Uh, I know I could Google the answer, but I think it's more fun to ask here

! I'm asking to better understand the references in this anime: what was the goal of Shocker? A generic criminal organization? Did they want world domination? By what means?
Oh, world domination, definitely. Shocker was the ur-evil organization of Showa-era
Kamen Rider. They were based on the Nazis in certain ways -- the pursuit of world domination and the creation of a master race, their emblem and iconography, their stiff-armed salute.

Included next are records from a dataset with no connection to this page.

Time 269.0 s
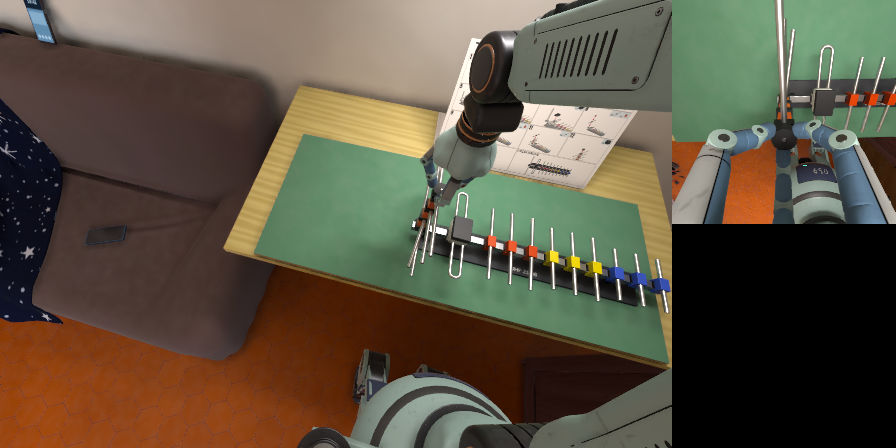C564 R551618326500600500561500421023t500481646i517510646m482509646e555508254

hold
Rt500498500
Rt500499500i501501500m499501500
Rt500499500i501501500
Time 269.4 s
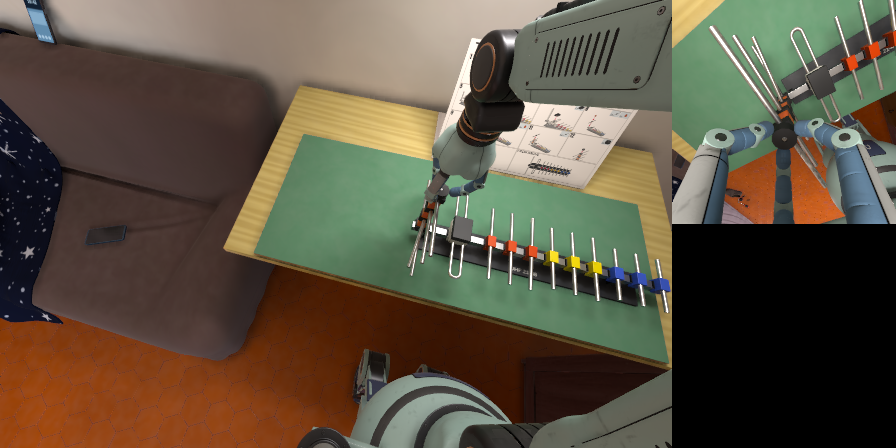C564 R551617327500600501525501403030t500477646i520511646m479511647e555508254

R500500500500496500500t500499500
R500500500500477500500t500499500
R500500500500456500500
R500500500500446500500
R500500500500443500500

Their primary method was to brainwash abducted humans and transform them surgically into cyborg kaijin (monster-men) who would carry out various episodic evil plots designed to undermine society or kill or transform everyone or whatever the writer of the week came up with. The kaijin generally had special powers that they used to carry out their plans, and destroying them would conveniently undo whatever harm their powers had inflicted on their victims, the environment, whatever. Your pretty standard Showa-era tokusatsu premise.
If you've seen
Shin, you know the basic story, that Shocker abducted Takeshi Hongo and modified him to become Kamen Rider, but he was helped to escape before they could lobotomize him and reprogram him as one of their agents. (They should've brainwashed him first. Poor planning.) It's traditional that the majority of Kamen Riders share the same origin as their enemies, or at least a related one. It was kind of a dark premise, in that the monsters Kamen Rider killed were actually brainwashed human victims of Shocker, but the premise was that they were too far gone, their humanity and personality already destroyed by the brain surgery, so if anything he was just putting them out of their misery.
Shocker Combatmen (
sento-in), the interchangeable grunts, wore skeleton-themed costumes and luchador masks and cried a high-pitched "ee-ee!," which seems silly at first, but when there are dozens of them doing it at once, it's actually kind of chilling and menacing, like something out of Hitchcock's
The Birds. (Actually the early Combatmen had berets and face paint, and the luchador ones were the personal guard of a specific villain, but then they took over, I guess because it saved on makeup time, or just because the producers or audience preferred them.)
In my
Tangent Knights audio drama trilogy for GraphicAudio, I approached the overall premise as a pastiche of Heisei-and Reiwa-era
Kamen Rider and other tokusatsu, but the Eclipse organization I introduced in Book 2 was an homage to Shocker and other Showa-era evil organizations.